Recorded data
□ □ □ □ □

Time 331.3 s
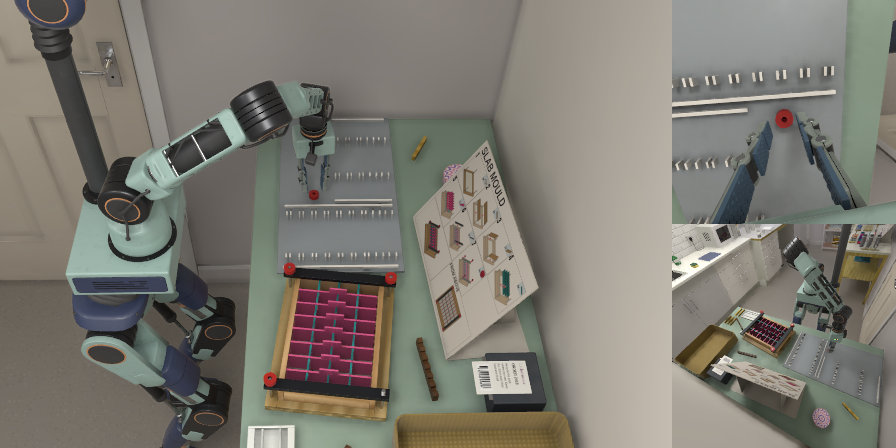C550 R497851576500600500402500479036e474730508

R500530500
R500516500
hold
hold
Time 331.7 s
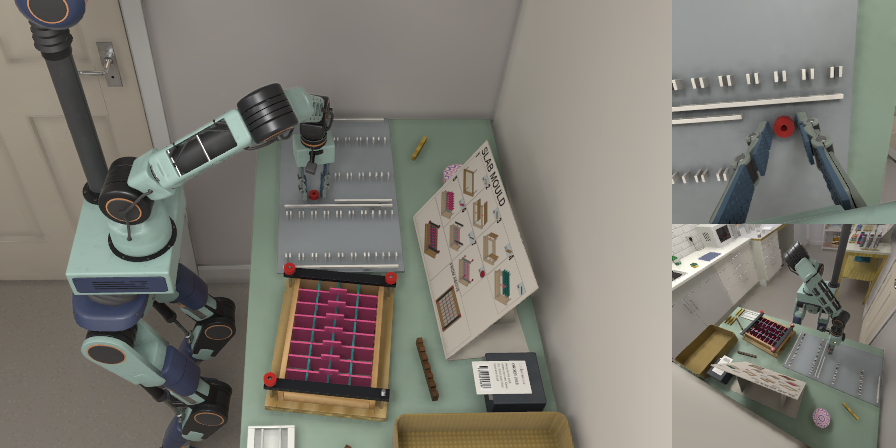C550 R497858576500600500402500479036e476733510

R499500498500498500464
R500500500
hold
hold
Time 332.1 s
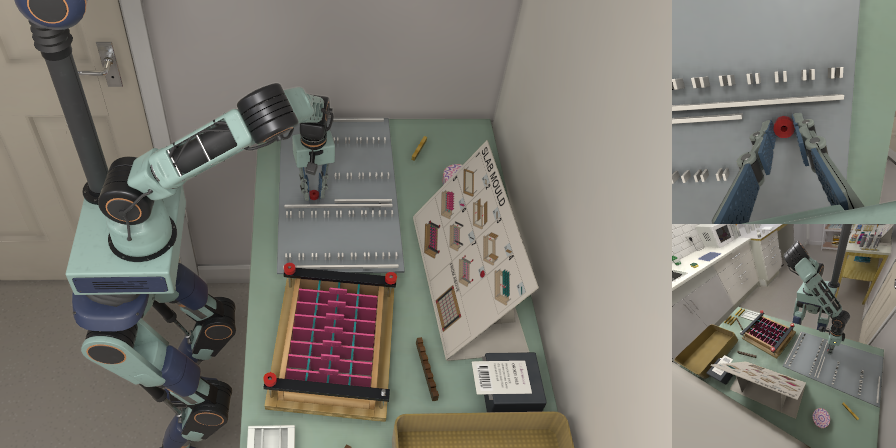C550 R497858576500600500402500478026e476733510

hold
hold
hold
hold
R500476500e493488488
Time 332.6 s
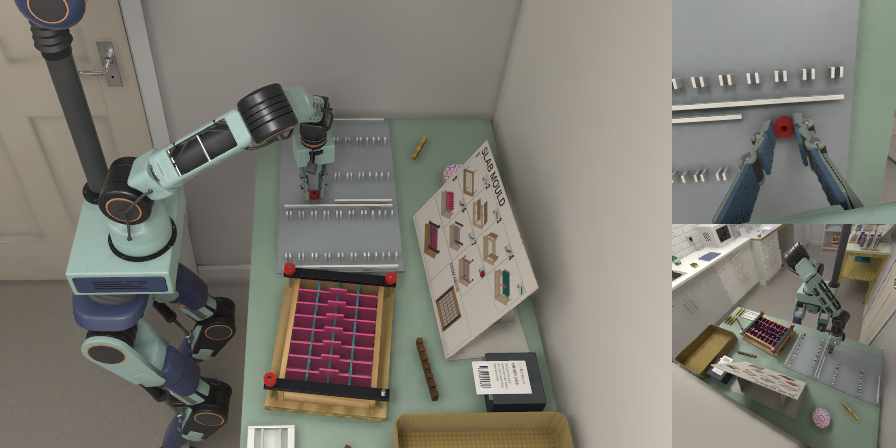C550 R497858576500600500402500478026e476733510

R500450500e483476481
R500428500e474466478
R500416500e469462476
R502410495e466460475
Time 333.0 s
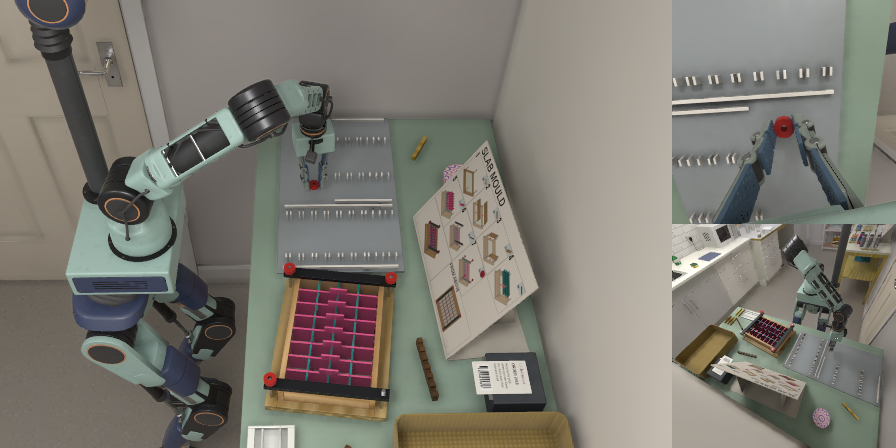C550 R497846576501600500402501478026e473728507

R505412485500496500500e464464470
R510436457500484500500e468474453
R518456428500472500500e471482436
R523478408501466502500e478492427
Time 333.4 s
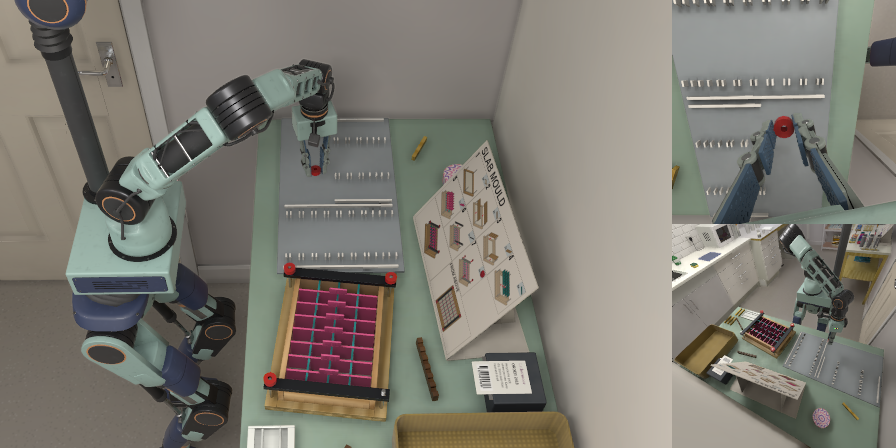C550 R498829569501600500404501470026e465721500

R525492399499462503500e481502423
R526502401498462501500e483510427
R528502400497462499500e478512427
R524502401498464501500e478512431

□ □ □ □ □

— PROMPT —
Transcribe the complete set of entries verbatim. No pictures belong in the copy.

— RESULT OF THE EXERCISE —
Time 331.3 s
C550 R497851576500600500402500479036e474730508

R500530500
R500516500
hold
hold
Time 331.7 s
C550 R497858576500600500402500479036e476733510

R499500498500498500464
R500500500
hold
hold
Time 332.1 s
C550 R497858576500600500402500478026e476733510

hold
hold
hold
hold
R500476500e493488488
Time 332.6 s
C550 R497858576500600500402500478026e476733510

R500450500e483476481
R500428500e474466478
R500416500e469462476
R502410495e466460475
Time 333.0 s
C550 R497846576501600500402501478026e473728507

R505412485500496500500e464464470
R510436457500484500500e468474453
R518456428500472500500e471482436
R523478408501466502500e478492427
Time 333.4 s
C550 R498829569501600500404501470026e465721500

R525492399499462503500e481502423
R526502401498462501500e483510427
R528502400497462499500e478512427
R524502401498464501500e478512431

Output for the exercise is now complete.